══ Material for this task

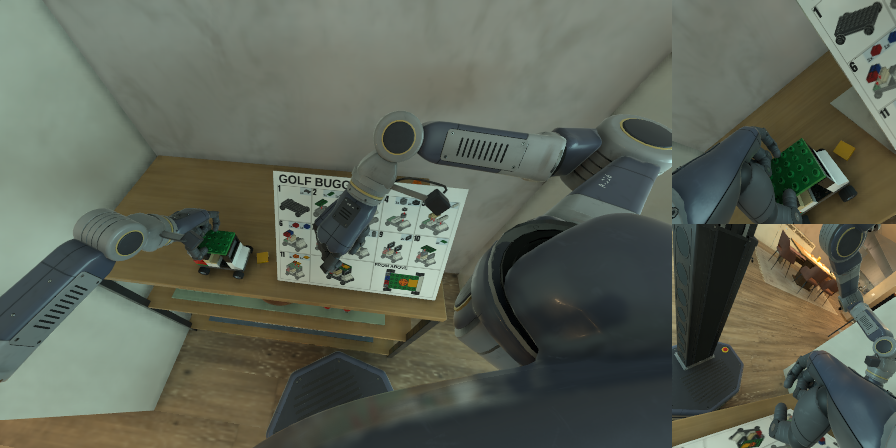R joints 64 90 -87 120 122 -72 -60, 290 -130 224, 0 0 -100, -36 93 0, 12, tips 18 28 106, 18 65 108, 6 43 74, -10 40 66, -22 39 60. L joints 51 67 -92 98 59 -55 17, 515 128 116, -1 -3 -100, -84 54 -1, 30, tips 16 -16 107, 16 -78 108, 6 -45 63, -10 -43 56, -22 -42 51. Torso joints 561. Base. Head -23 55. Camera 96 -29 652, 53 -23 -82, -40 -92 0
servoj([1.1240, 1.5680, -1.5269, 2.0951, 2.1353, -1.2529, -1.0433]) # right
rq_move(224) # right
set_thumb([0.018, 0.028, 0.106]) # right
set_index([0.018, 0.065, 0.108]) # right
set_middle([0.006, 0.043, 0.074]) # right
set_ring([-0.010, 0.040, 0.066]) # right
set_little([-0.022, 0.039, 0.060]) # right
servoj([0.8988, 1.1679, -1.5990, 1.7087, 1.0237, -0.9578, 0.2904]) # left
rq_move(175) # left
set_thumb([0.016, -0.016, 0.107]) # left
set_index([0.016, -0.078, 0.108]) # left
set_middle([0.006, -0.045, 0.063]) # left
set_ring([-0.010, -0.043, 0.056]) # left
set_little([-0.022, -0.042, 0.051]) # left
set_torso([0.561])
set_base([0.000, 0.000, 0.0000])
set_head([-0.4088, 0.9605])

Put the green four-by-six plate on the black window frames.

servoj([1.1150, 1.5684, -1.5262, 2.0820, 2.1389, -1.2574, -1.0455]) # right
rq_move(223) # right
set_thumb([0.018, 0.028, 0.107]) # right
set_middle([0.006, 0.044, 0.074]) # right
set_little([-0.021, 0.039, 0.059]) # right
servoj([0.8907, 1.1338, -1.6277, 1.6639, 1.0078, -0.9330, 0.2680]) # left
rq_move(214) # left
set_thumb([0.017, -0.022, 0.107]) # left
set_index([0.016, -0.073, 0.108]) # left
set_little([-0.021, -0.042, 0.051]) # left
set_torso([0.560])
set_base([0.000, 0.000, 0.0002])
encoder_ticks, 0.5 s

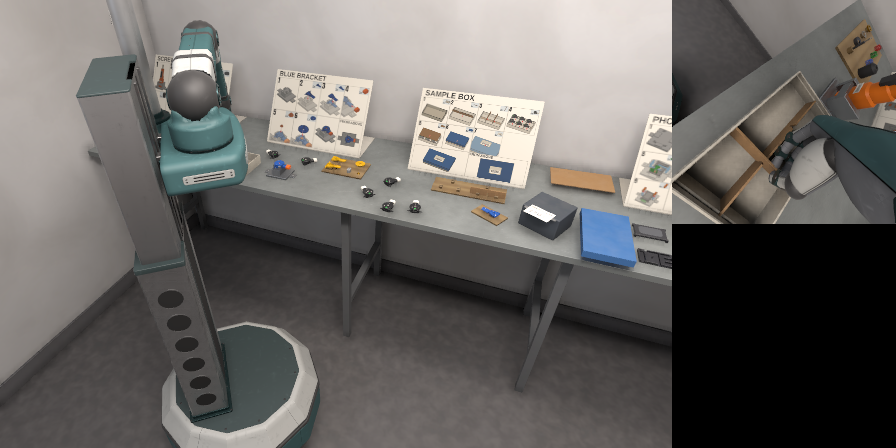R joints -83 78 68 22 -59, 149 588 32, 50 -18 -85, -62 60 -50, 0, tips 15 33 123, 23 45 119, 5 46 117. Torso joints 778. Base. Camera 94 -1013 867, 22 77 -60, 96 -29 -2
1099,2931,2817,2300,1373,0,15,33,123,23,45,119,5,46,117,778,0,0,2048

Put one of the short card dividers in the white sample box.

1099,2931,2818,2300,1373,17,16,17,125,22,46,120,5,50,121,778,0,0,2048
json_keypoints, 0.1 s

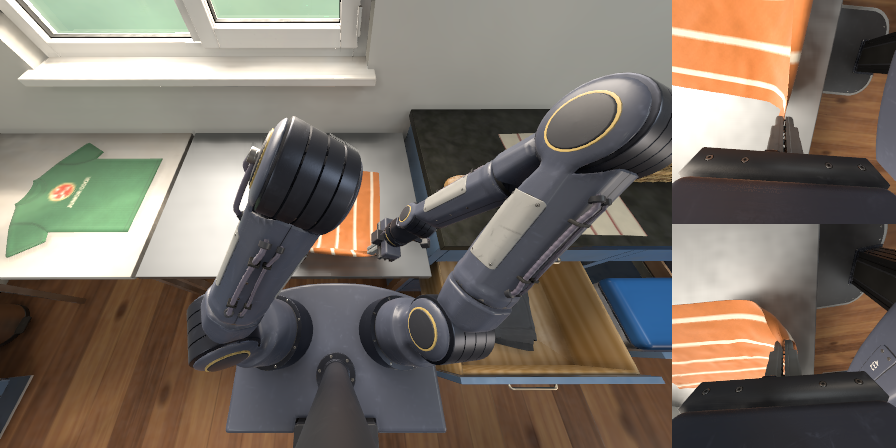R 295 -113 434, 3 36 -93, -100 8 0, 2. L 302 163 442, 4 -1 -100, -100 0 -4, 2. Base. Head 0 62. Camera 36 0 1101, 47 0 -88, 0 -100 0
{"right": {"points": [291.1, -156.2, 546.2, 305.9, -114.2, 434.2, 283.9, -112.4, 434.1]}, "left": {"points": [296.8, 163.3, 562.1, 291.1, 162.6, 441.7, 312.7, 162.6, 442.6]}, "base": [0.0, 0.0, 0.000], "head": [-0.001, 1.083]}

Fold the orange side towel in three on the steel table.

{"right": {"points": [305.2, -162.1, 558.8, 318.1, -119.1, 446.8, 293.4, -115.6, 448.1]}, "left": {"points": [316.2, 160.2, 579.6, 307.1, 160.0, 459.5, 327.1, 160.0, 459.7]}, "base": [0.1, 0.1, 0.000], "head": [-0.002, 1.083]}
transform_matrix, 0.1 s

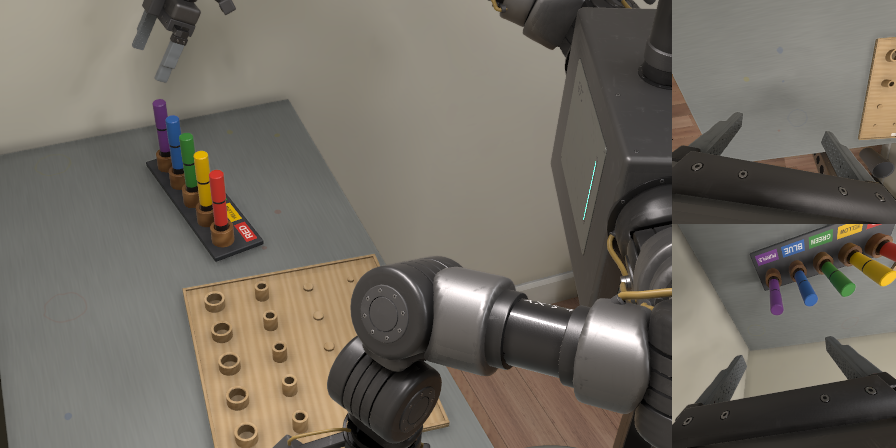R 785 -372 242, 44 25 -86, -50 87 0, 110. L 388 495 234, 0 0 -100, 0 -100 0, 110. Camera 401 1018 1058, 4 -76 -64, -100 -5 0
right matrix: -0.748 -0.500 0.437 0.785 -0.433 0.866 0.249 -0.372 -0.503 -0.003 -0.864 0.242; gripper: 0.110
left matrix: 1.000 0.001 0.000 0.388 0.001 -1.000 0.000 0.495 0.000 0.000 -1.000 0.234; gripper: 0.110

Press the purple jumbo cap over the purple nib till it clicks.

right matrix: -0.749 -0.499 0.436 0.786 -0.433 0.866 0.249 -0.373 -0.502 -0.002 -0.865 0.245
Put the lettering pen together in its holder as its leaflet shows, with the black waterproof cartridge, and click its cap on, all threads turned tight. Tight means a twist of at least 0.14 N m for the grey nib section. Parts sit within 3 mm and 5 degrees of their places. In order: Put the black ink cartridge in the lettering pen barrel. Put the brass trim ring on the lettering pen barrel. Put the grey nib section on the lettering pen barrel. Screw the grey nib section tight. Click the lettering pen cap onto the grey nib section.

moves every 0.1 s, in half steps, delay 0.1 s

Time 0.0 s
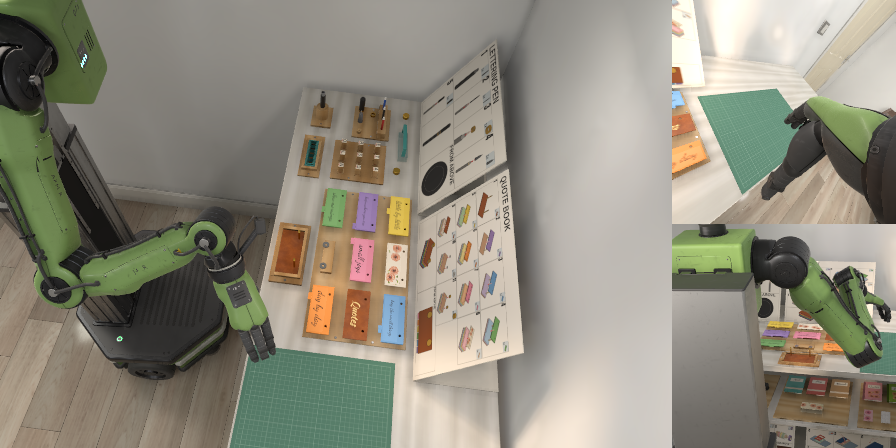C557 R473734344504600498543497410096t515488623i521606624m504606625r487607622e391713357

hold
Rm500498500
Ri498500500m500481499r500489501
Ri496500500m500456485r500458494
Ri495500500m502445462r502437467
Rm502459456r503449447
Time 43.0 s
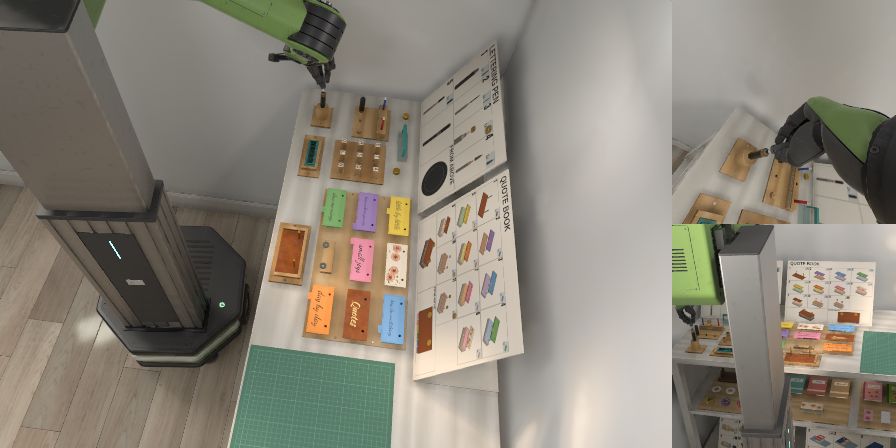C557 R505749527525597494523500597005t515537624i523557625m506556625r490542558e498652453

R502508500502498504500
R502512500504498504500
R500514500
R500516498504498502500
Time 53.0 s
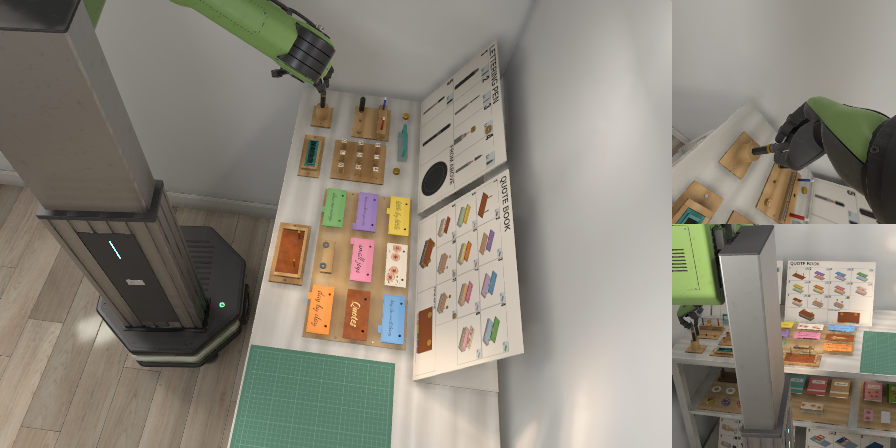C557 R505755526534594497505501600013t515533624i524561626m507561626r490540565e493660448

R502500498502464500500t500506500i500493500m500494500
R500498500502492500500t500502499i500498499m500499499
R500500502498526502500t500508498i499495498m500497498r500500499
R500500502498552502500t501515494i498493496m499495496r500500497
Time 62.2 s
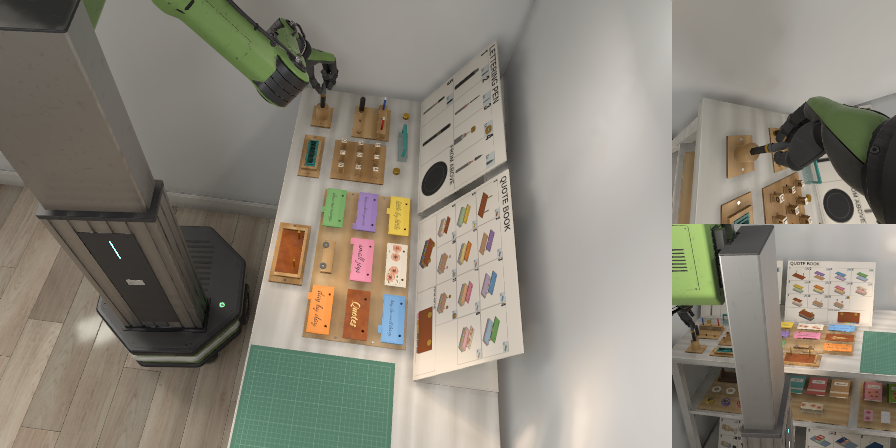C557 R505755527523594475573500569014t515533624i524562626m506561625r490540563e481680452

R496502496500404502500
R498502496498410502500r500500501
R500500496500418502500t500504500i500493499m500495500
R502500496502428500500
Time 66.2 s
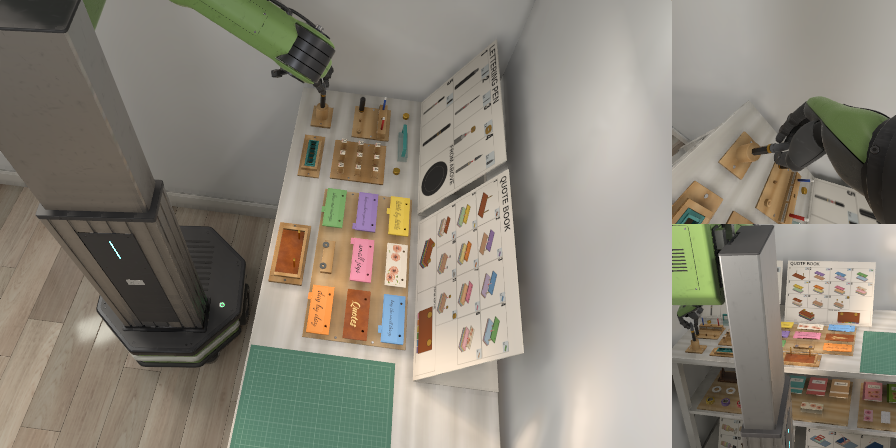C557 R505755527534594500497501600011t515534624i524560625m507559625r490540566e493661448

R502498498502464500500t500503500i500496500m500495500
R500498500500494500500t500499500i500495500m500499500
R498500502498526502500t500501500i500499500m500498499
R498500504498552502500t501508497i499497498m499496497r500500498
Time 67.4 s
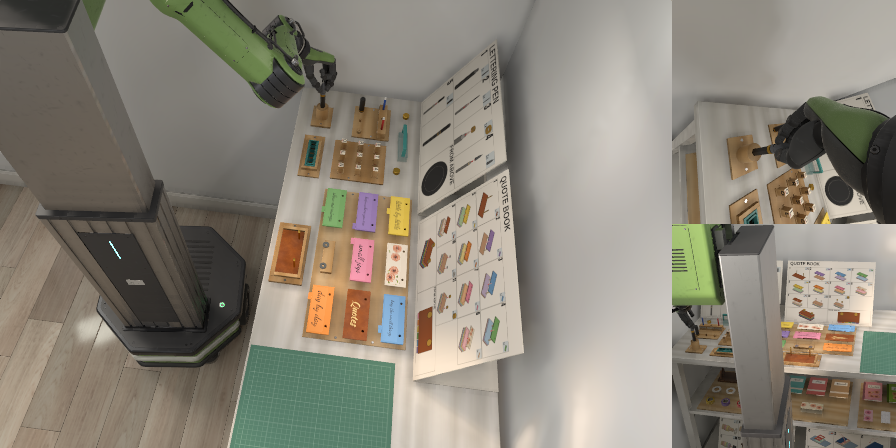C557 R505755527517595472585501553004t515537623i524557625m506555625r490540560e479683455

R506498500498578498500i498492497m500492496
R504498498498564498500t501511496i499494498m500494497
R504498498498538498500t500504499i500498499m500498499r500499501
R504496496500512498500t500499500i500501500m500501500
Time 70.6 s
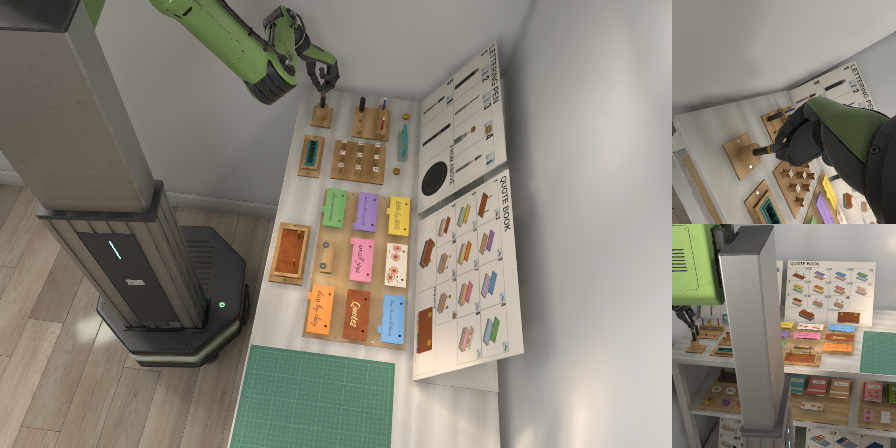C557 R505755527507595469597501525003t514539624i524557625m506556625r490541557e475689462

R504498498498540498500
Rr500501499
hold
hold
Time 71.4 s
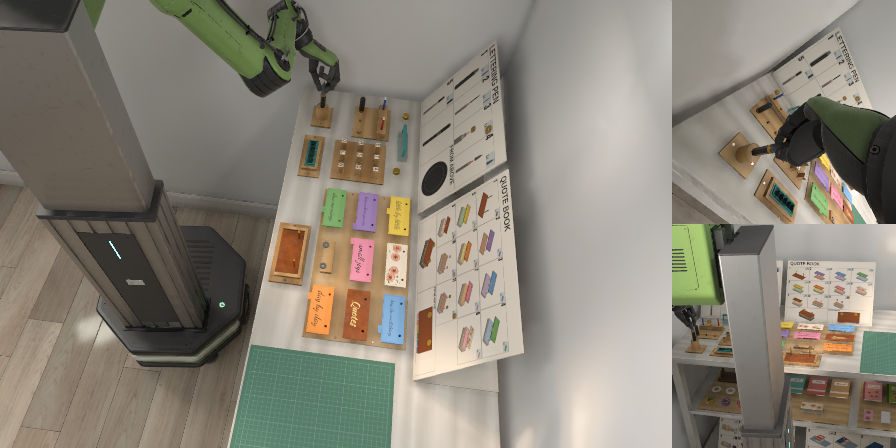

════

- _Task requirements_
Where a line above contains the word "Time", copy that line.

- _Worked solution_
Time 0.0 s
Time 43.0 s
Time 53.0 s
Time 62.2 s
Time 66.2 s
Time 67.4 s
Time 70.6 s
Time 71.4 s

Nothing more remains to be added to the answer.